Project developer Ameresco is also looking into emerging non-lithium manufacturers, publicizing one strategic relationship with zinc-bromine flow battery maker Redflow Limited. Ameresco will first incorporate Redflow’s 40-kWh four-battery enclosure on an existing customer site before using more flow batteries in long-duration storage setups. Doran Hole, CFO and EVP at Ameresco, said this type of pilot system is something the developer has been doing for years as it gets more comfortable with newer technologies.

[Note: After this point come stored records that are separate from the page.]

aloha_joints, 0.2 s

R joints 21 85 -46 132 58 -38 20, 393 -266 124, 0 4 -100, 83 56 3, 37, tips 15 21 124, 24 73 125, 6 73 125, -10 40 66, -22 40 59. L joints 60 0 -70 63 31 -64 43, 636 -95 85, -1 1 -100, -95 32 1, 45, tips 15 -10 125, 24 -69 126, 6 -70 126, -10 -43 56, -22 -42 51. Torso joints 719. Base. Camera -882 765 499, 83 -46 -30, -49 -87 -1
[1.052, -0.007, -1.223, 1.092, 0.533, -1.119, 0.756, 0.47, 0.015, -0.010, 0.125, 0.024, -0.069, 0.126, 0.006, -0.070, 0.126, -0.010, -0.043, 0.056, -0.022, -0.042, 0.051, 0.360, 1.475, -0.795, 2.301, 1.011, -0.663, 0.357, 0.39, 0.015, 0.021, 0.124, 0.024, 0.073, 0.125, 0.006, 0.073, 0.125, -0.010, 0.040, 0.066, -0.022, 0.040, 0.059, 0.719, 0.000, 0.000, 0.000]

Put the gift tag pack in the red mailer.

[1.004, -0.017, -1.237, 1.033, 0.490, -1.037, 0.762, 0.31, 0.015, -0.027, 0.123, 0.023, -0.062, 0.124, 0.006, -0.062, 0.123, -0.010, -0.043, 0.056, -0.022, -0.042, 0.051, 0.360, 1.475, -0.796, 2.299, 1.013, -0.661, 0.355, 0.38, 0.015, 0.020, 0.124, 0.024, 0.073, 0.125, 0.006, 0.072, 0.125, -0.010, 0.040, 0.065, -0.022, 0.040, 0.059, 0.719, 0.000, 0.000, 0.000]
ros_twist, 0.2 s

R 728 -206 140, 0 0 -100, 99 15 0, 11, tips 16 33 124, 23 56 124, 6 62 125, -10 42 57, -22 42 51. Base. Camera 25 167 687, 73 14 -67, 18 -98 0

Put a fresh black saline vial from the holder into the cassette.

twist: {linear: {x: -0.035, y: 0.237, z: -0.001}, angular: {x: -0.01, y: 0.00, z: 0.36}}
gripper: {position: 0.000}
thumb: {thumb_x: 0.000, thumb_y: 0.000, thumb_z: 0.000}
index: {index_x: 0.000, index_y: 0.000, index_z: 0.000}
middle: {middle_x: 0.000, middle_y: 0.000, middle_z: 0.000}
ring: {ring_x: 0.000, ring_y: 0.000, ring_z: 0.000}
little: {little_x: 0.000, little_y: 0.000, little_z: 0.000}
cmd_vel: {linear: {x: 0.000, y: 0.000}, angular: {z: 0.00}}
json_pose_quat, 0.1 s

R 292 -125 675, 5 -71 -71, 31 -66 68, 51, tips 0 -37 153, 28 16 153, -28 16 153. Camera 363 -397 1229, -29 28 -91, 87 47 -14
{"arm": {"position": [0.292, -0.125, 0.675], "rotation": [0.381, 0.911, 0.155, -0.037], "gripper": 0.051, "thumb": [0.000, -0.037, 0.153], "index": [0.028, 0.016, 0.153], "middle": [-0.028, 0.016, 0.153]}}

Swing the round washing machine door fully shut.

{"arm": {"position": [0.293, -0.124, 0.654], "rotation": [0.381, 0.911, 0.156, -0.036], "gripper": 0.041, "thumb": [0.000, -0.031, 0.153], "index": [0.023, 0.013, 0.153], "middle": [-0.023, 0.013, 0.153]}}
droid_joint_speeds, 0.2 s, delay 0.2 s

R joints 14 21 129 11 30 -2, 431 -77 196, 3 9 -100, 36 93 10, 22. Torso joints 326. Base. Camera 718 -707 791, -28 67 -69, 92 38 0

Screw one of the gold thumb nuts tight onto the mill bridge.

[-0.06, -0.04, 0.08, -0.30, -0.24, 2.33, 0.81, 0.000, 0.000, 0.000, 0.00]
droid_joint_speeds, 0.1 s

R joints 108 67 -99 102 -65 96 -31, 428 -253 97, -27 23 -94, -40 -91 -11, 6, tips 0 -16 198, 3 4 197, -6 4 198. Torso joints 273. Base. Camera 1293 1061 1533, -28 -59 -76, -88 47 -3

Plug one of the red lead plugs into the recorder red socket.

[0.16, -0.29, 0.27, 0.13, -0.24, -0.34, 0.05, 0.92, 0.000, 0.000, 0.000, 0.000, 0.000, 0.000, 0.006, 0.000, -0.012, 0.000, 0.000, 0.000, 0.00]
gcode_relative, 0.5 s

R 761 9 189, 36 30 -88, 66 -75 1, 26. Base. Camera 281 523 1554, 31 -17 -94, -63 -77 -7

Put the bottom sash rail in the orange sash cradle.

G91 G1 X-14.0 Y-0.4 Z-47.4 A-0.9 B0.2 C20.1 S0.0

“We have been deploying early-stage clean technologies for 23 years at Ameresco,” he said. “Once we are satisfied with a technology’s readiness for commercial deployment, we will typically look to pilot the product in a smaller installation prior to moving into large-scale deployment. This is usually well-suited for the vendor, as we’ll look to synchronize the expansion of our deployments with the expansion of manufacturing capacity.”
Solar and storage developers are open to exploring all battery options instead of defaulting to tried-and-true lithium, an effort that is a win for supply chains and clean energy deployment overall.
“I’m thrilled to have gone through the last decade and COVID and still be standing and getting this attention back from these larger utilities and large integrators,” UEP’s Augustus said. “We can make something domestically using a largely domestic supply chain that’s nontoxic, low cost. There will be more than one chemistry in the market that takes the space.”